The rumor mill has been worked into a lather about a reduction in force at Marcum (someone in the comments says that’s BS though we did get confirmation of some kind of private equity deal coming down the pipe), lots of performance discussions at Deloitte after promotions were unexpectedly delayed for many, and possible silent layoffs at EY by way of liberal PIP distribution. It’s rough out there, people. The big conspiracy is that firms want to trim headcounts without all the sensational headlines about layoffs.
For weeks there’s been a conspiracy theory floating around that PwC and Deloitte both will use soft return to office mandates (in PwC’s case, “expectations”) to call the bluff of everyone who said “if I ever get forced back into the office I’ll quit.” Lo and behold, Tim Ryan announced a sort of return to office at PwC yesterday.
A return to office will no doubt trim some fat but we’re also hearing that performance discussions are going to be extra hard this year.
Here’s what our source says about upcoming career round table talks at PwC:
CRTs this year will be hard on people, last year they were allowing people to get by with things due to need but it’s going to be a rough CRT for people not hitting goals. They plan on cutting fat.

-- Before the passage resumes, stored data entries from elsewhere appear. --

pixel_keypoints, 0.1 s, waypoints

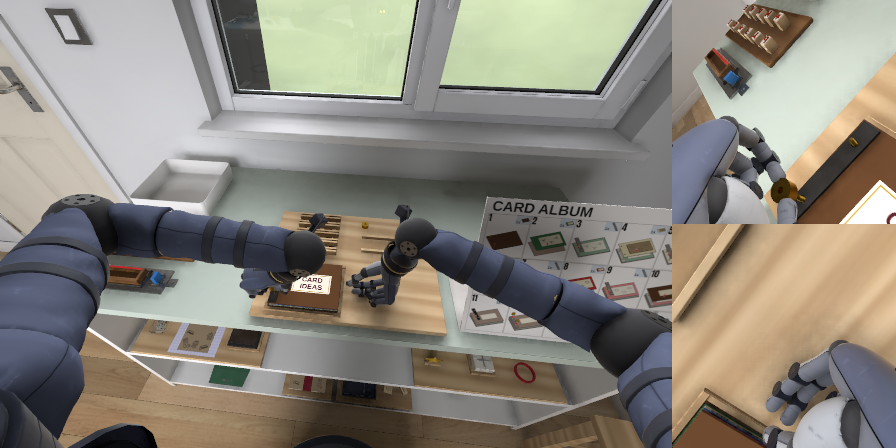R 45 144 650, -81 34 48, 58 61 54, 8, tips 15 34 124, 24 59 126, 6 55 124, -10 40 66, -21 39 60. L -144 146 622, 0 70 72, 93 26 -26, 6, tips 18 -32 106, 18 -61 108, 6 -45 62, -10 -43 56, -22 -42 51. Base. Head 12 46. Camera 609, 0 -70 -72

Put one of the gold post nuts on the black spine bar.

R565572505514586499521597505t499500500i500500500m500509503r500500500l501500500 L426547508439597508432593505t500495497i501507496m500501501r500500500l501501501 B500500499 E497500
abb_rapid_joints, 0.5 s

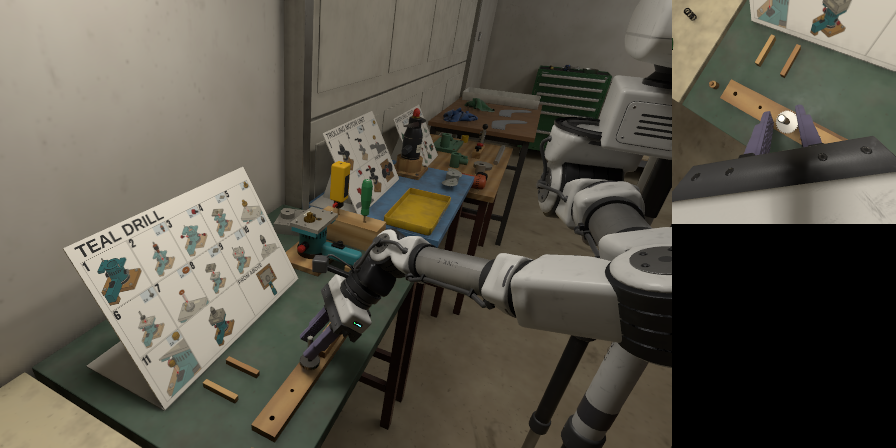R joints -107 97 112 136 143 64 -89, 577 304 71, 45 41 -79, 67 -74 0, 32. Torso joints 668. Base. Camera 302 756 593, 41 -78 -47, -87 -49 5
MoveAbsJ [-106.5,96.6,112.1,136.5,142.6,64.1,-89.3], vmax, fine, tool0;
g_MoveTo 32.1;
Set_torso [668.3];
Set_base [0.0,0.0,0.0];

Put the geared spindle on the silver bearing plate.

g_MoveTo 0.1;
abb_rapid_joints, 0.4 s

If the headcount reduction conspiracy is true, how are firms’ benches deep enough for all this fat cutting? Haven’t we heard nothing but ACCOUNTANT SHORTAGE for at least a year if not longer? One idea I’ve seen floated is that turnover is not as high as expected now that the economy has gone sour and the big spectacular offers of the recent past are beginning to dry up. The market for accountants is still hot, just not scalding like it was.
It was good while it lasted I guess.